Por Carlos Santiago*
Dona Sofia observava pela janela da sala a movimentação diária e repetida de homens e de mulheres que passavam. Pareciam robôs; máquinas humanas a executar as mesmas tarefas até findar a vida. Com quase quarenta anos, ela pensou na sua vida e nas escolhas que não fez, lágrimas caíram…
Nasceu num bairro de classe média, estudou em escola privada e aprendeu línguas estrangeiras. Todos os dias, antes de dormir, rezava pedindo proteção divina. Sempre limpava o lugar em que descansava e colecionava figurinhas de bonecas.
Era uma adolescente obediente. Usava roupas escolhidas pela mãe e pela avó. Evitava ouvir músicas mundanas, por mais românticas que fossem. Suas canções circunscreviam a cânticos gregorianos e outros de cunho religioso. Acreditava que isso acalmava o espírito e a encaminhava ao encontro de Deus.
Ingressou na faculdade de administração. Ganhou comenda de melhor aluna. Dormia sempre tarde e acordava muito cedo para estudar. Nunca deixou de ir às aulas. Nem nas férias parava com os estudos.
Depois de formada, foi trabalhar numa grande empresa. Funcionária de destaque, buscava dar soluções e aumentar a produtividade. Era atenta e dedicada ao trabalho. Saía de casa antes do nascer do sol e chegava ao anoitecer.
Negava a cortesia, as paqueras, os convites para namorar, o casamento tinha que ser o mais perfeito, como era o de seus pais. Muitos homens queriam o seu amor, mas ela preferia esperar o amor da vida, um amor de sonhos.
Tudo na sua vida era lógico, pensado, metódico, padronizado.

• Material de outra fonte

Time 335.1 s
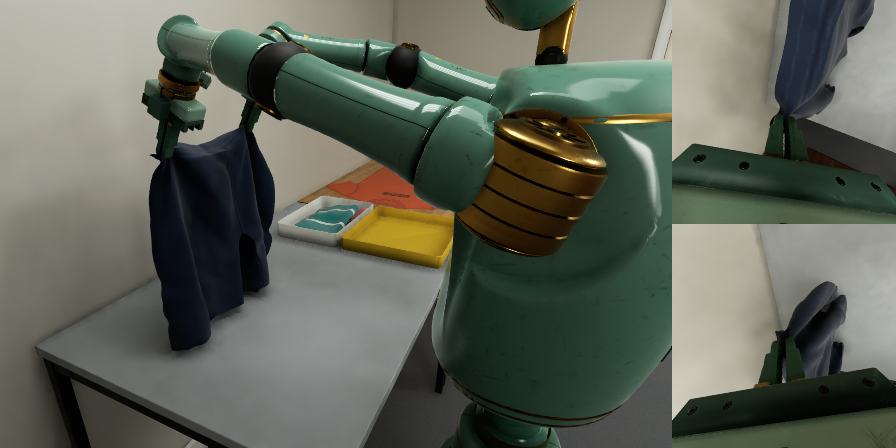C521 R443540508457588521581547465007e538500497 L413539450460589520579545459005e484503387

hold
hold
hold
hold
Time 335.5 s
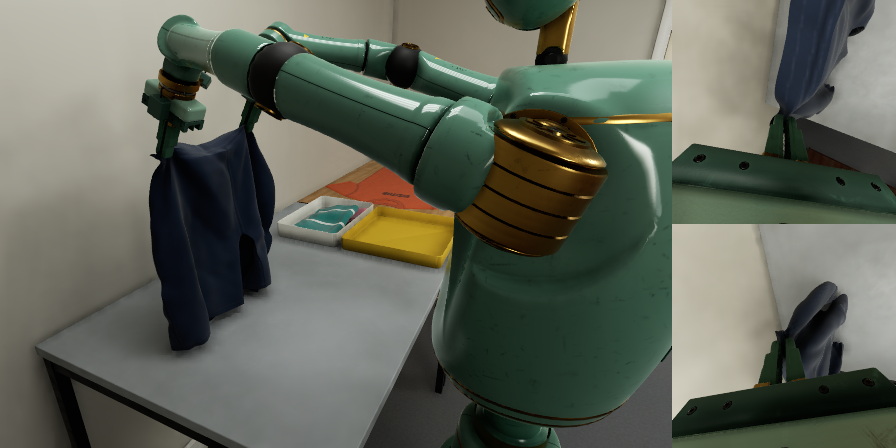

Mas uma tragédia mudou toda a sua vida. Um acidente de automóvel levou os seus pais e lhe deixou numa cadeira de rodas. Suas pernas foram dilaceradas e uma das mãos foi arrancada.

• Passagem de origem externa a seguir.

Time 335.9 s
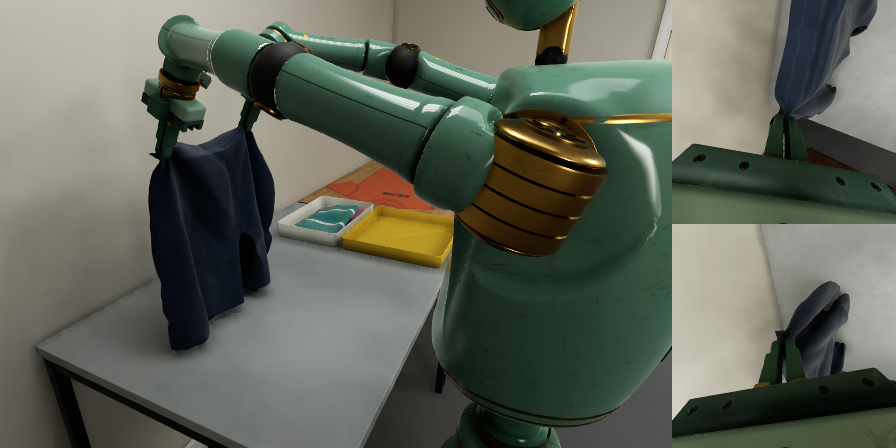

Agora, sozinha, não tinha os pais, o emprego, o padrão de beleza, nem os assédios dos homens. Não mais acreditava na existência e nas graças de Deus. Pensou no suicídio. Não suportava viver. Refletia sobre a sua existência. O passado povoava sua mente. Tantos esforços, tanta dedicação, tantas privações e anos de louvores. Pra quê?
O Ser Humano caminha na terra sem um sentido para além da existência material, perdido na infinitude do universo, repetindo padrões sociais, angustiado, pressionado e somente com a certeza da morte, pensava dona Sofia.
Questionava-se sobre a vida e o viver. Como suportar a vida sem Deus? Como suportar tanto medo de viver? Como viver numa roda de repetição de tarefas e de dores? Parece que o vazio de sentidos nos faz caçador e vilão do próprio homem.
Depois de alguns minutos, fechou a janela. Era preciso continuar vivendo, buscar fazer aquilo que lhe trazia alegria, porque a vida é a maior dádiva e viver é o maior desafio. É possível ainda encontrar a felicidade e um sentido para a vida. Superar os obstáculos existenciais.
Movimentando a cadeira de rodas, com uma das mãos, ela ligou o computador e começou a ministrar aula livre de francês, via online, mas antes guardou o livro “O Mito de Sísifo”, do filósofo franco-argelino Albert Camus, e pensou: eu não desisto, pois a minha existência tem um sentido, seja ele qual for.
- Carlos Santiago é sociólogo, analista político e advogado.